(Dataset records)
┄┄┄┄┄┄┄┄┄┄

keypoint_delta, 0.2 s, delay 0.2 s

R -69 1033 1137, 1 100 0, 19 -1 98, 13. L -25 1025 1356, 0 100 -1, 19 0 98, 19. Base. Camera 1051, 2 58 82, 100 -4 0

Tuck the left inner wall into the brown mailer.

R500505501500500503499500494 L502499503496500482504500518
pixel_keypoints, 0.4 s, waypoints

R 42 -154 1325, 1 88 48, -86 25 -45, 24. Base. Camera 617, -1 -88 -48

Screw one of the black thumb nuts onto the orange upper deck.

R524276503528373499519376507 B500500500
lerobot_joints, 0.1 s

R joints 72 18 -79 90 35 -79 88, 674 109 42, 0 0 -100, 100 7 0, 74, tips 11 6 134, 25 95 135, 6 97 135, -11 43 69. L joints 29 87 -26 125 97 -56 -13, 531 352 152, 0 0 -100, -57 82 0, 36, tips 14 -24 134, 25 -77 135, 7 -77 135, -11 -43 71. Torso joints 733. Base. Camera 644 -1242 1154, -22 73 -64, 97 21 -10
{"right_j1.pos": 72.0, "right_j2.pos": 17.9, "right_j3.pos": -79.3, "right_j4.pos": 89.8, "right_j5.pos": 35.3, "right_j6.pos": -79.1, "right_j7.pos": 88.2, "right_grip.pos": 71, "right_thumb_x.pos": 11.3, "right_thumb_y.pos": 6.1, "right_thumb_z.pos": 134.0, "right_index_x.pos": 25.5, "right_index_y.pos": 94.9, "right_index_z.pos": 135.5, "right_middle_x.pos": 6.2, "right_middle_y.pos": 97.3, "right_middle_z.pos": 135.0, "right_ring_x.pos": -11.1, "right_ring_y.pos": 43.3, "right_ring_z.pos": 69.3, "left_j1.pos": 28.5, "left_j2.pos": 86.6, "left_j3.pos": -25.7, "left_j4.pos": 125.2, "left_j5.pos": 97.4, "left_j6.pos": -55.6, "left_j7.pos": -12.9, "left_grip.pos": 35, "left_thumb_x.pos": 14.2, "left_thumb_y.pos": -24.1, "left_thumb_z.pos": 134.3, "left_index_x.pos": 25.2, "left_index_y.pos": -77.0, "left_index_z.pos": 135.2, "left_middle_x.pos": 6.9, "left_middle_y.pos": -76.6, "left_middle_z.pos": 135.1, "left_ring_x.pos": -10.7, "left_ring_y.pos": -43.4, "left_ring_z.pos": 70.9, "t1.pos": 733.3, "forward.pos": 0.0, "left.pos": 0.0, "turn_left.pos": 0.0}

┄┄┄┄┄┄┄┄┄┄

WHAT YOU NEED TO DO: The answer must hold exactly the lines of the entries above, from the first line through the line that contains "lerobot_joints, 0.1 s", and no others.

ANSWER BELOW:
keypoint_delta, 0.2 s, delay 0.2 s

R -69 1033 1137, 1 100 0, 19 -1 98, 13. L -25 1025 1356, 0 100 -1, 19 0 98, 19. Base. Camera 1051, 2 58 82, 100 -4 0

Tuck the left inner wall into the brown mailer.

R500505501500500503499500494 L502499503496500482504500518
pixel_keypoints, 0.4 s, waypoints

R 42 -154 1325, 1 88 48, -86 25 -45, 24. Base. Camera 617, -1 -88 -48

Screw one of the black thumb nuts onto the orange upper deck.

R524276503528373499519376507 B500500500
lerobot_joints, 0.1 s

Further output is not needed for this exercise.